During that time, Francis and Gertrude lived at various places around Tidewater, Virginia, not far from the Langley facility in Hampton.
During World War II, the Langley Lab, you know, increased its activity, and it was during this time that Rogallo basically saw the writing on the wall.
The airplanes were getting heavier and faster and more complex, and harder to fly, and way more expensive.
And he thought it wasn't fair that only millionaires and the military had access to aviation.
He thought everyone should be able to fly.
He'd always wanted to fly.
So, he started to think of a way that he could make flying simple and inexpensive and available to everyone and practical, and that's what got him thinking about a wing that you could fold up and put in the trunk of your car and drive to the outskirts of town, unfold the wing, and fly away.

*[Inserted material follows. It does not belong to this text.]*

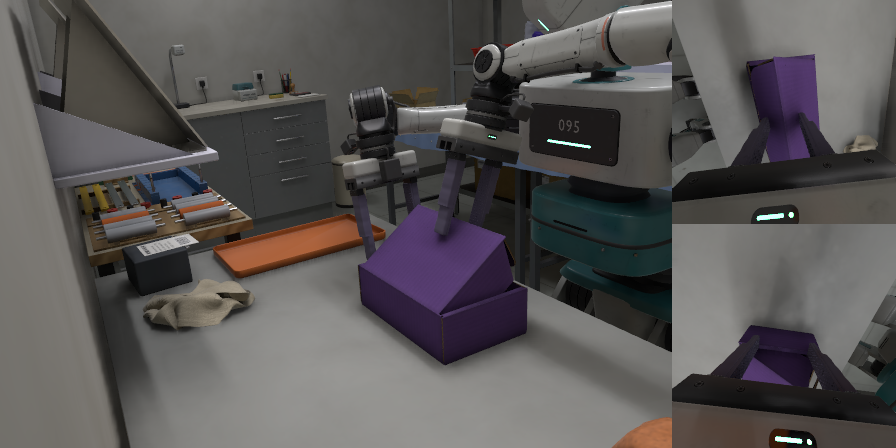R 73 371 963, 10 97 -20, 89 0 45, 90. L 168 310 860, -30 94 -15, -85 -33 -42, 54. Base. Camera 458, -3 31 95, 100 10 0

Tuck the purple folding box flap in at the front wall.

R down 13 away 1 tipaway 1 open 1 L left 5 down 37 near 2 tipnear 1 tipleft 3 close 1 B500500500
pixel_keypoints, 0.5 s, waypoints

He realized he could make a wing that was completely flexible like a parachute, but if you make it the right shape and with the right length of lines and the right weight, the aerodynamic forces would hold it open in a way that it would create lift like a conventional rigid wing.

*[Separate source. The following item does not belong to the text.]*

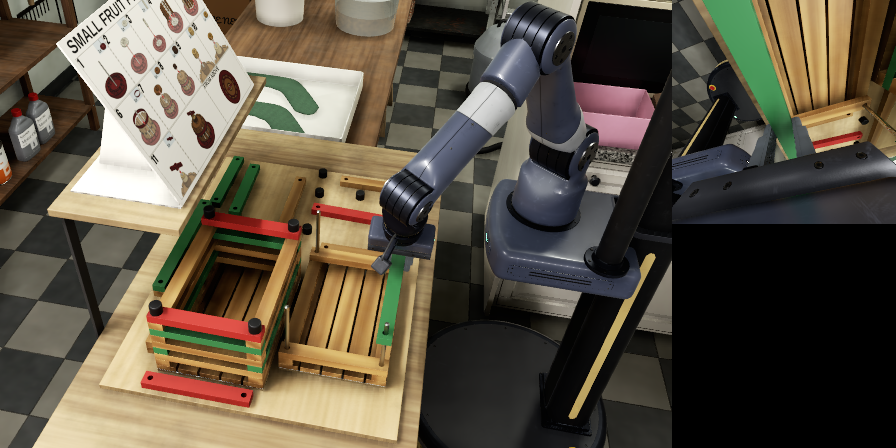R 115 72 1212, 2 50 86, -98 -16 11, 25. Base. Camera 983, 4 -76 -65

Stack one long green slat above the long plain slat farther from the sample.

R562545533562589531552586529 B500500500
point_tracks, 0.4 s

He and Gertrude this work together.
She's the one who could sew.
- Okay, this is the very first kite that flew.
My mother made this out of an old kitchen curtain, and it's made out of what's called chintz, and sort of a coated back, which gave it the ability to fly and the wind not just go through the material.
- And they played with them in a wind tunnel that Rogallo built in their house, and that was the beauty of this simple concept.
They could do this crude, preliminary work at home for very little money and do it on their own time, which they did.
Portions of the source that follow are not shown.